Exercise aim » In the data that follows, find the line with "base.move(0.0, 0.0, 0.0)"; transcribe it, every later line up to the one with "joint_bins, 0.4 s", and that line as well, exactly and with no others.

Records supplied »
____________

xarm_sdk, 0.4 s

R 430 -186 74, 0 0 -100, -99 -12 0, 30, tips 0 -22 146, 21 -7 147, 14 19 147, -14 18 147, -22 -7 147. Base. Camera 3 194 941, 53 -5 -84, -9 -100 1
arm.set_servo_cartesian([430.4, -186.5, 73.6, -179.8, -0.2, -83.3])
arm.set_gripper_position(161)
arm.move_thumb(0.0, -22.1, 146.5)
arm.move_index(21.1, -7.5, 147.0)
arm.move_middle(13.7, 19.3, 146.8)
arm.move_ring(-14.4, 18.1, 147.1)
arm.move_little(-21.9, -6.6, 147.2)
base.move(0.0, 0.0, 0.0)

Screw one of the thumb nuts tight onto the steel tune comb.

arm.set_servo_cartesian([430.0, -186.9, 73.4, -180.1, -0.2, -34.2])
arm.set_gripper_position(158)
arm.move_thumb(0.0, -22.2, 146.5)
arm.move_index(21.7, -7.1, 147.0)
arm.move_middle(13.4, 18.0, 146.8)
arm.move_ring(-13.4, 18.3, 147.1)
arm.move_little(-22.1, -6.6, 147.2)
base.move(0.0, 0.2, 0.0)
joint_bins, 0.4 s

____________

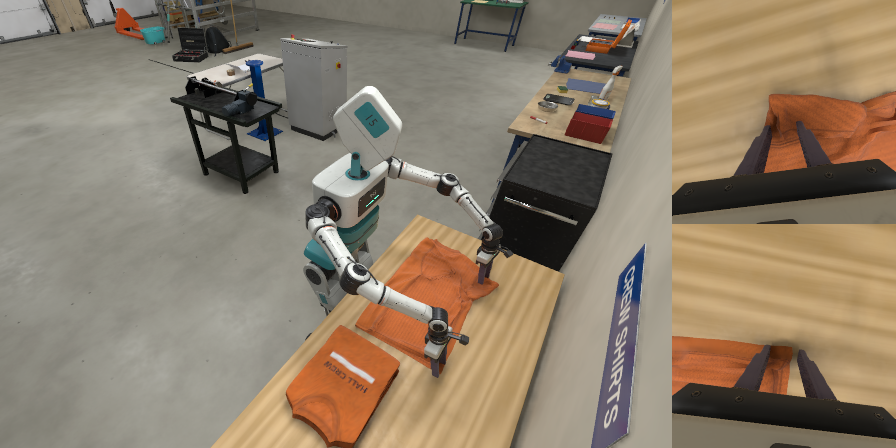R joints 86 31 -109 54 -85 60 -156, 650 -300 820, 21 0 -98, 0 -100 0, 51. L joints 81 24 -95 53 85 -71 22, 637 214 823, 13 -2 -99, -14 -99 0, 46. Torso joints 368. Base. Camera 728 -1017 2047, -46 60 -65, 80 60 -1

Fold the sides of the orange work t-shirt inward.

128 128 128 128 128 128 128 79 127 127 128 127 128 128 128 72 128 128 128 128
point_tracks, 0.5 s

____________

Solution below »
base.move(0.0, 0.0, 0.0)

Screw one of the thumb nuts tight onto the steel tune comb.

arm.set_servo_cartesian([430.0, -186.9, 73.4, -180.1, -0.2, -34.2])
arm.set_gripper_position(158)
arm.move_thumb(0.0, -22.2, 146.5)
arm.move_index(21.7, -7.1, 147.0)
arm.move_middle(13.4, 18.0, 146.8)
arm.move_ring(-13.4, 18.3, 147.1)
arm.move_little(-22.1, -6.6, 147.2)
base.move(0.0, 0.2, 0.0)
joint_bins, 0.4 s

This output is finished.